Diagnostic value of alpha-fetoprotein and prothrombin induced by vitamin K absence-II in serum, bile, and feces in hepatocellular carcinoma

Zi-Jun Chen  1 Xiang-Kun Wang  2 Chuang-Ye Han  1 Yong-Fei He  1 Tian-Yi Liang  1 Shu-Tian Mo  1 Guang-Zhi Zhu  1 Cheng-Kun Yang  1 Xin-Ping Ye  1 Zi-Li Lv  1 Shi-Fu Pang  3 Xiao-Dong Chen  3 Peng Wang  4 Tao Peng  5
Affiliations

Diagnostic value of alpha-fetoprotein and prothrombin induced by vitamin K absence-II in serum, bile, and feces in hepatocellular carcinoma

Zi-Jun Chen et al. World J Gastrointest Oncol. .

Abstract

Background: Hepatocellular carcinoma (HCC) is the most common pathological type of liver cancer and was the third leading cause of cancer-related deaths worldwide in 2020.

Aim: To evaluate the diagnostic potential of key tumor markers in serum, bile, and fecal samples for detecting HCC.

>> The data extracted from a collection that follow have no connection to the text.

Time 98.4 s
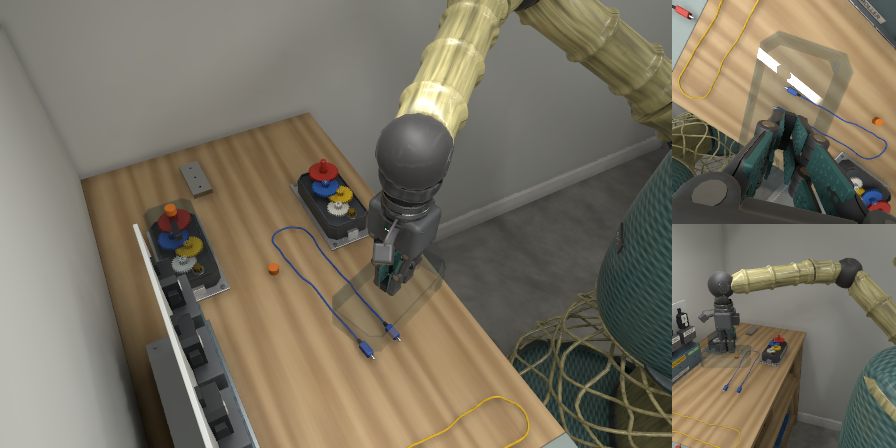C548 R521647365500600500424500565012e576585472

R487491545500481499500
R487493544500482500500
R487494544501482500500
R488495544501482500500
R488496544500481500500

Methods: Blood, bile, and fecal samples were collected from patients (n = 265) with HCC and cholecystitis from Guangxi Medical University's First Affiliated Hospital. Immunohistochemistry was performed on 69 HCC samples, and 16S ribosomal RNA sequencing was conducted on 166 fecal samples. Tumor marker cut-off values in bile and feces were determined using the Youden index, while serum biomarkers followed hospital standards. Diagnostic performance was evaluated using receiver operating characteristic analysis.

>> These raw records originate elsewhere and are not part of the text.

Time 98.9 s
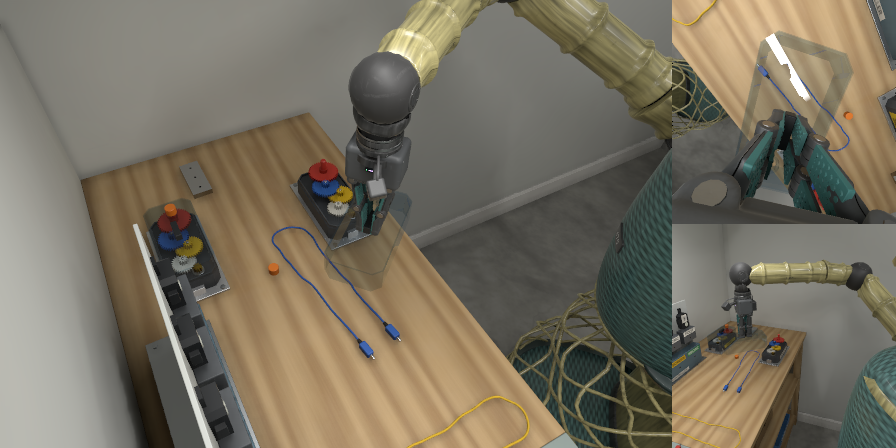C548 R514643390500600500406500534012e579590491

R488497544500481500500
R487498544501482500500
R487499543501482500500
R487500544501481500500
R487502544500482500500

Results: The areas under the curve (AUCs) for distinguishing HCC were 0.898, 0.904, and 0.859 for serum alpha-fetoprotein (AFP), prothrombin induced by vitamin K absence-II (PIVKA-II), and bile AFP, respectively. Serum AFP had the highest diagnostic value (80%) for early-stage HCC. Combination analysis found that bile AFP and serum PIVKA-II achieved the highest AUC of 0.965 (P < 0.001), suggesting that bile AFP may serve as a valuable complementary biomarker, particularly in cases where serum AFP is not significantly elevated. Additionally, bile AFP was positively correlated with Actinomyces, which plays a significant role in promoting tumorigenesis; and was negatively correlated with Faecalibacterium, which was associated with robust anticancer immune responses (P < 0.05). These findings suggest the potential role of gut microbiota in modulating AFP levels and HCC progression.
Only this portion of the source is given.